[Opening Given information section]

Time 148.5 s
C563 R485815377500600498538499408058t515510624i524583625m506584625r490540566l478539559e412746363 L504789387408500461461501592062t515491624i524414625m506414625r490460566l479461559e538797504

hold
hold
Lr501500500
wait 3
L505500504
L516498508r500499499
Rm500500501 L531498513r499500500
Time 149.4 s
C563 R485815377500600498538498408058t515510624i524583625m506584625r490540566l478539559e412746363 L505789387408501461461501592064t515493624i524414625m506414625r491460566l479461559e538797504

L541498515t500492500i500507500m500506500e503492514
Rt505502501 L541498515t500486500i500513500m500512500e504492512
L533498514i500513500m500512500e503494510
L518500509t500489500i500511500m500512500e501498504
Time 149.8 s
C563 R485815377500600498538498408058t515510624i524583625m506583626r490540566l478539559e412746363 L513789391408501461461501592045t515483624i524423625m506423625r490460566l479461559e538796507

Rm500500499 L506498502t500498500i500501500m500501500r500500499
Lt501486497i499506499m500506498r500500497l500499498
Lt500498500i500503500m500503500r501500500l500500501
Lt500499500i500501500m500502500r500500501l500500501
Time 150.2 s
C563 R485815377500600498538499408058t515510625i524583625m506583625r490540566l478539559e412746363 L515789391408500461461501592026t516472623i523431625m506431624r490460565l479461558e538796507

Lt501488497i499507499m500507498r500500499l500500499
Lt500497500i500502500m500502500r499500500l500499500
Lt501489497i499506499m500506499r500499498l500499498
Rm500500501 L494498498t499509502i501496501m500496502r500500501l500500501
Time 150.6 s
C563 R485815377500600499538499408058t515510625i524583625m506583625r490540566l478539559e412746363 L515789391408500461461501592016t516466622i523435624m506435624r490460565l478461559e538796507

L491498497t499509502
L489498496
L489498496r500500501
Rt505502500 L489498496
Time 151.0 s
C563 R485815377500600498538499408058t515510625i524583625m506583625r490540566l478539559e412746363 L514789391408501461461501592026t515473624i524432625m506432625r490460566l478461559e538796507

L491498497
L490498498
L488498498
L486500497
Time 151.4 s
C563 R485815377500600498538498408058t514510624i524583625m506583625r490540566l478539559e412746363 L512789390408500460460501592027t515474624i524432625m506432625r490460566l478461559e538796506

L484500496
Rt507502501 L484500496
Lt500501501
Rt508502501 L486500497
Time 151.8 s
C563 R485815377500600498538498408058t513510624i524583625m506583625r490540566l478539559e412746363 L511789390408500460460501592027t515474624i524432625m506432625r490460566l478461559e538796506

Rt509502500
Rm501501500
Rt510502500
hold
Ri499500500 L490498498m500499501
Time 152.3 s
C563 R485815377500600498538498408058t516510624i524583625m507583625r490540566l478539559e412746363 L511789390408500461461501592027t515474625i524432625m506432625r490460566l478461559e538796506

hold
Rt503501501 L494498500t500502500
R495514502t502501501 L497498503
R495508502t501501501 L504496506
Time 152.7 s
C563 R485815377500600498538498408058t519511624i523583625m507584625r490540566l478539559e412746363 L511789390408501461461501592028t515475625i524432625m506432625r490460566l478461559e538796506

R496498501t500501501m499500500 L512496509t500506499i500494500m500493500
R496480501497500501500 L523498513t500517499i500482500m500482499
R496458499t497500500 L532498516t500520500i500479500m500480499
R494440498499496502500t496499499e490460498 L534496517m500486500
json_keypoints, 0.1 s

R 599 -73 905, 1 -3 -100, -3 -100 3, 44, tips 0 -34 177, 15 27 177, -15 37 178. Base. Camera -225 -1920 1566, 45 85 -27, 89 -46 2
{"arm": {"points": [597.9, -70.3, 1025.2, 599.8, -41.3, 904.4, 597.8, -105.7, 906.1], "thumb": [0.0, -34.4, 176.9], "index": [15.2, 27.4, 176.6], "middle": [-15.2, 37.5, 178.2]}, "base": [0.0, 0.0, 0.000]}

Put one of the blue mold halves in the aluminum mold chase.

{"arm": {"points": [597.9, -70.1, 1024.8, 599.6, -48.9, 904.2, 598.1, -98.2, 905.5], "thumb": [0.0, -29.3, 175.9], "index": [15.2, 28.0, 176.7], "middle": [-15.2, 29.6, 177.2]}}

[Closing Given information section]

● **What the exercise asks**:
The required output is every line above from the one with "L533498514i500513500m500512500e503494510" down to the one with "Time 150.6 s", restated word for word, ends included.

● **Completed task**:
L533498514i500513500m500512500e503494510
L518500509t500489500i500511500m500512500e501498504
Time 149.8 s
C563 R485815377500600498538498408058t515510624i524583625m506583626r490540566l478539559e412746363 L513789391408501461461501592045t515483624i524423625m506423625r490460566l479461559e538796507

Rm500500499 L506498502t500498500i500501500m500501500r500500499
Lt501486497i499506499m500506498r500500497l500499498
Lt500498500i500503500m500503500r501500500l500500501
Lt500499500i500501500m500502500r500500501l500500501
Time 150.2 s
C563 R485815377500600498538499408058t515510625i524583625m506583625r490540566l478539559e412746363 L515789391408500461461501592026t516472623i523431625m506431624r490460565l479461558e538796507

Lt501488497i499507499m500507498r500500499l500500499
Lt500497500i500502500m500502500r499500500l500499500
Lt501489497i499506499m500506499r500499498l500499498
Rm500500501 L494498498t499509502i501496501m500496502r500500501l500500501
Time 150.6 s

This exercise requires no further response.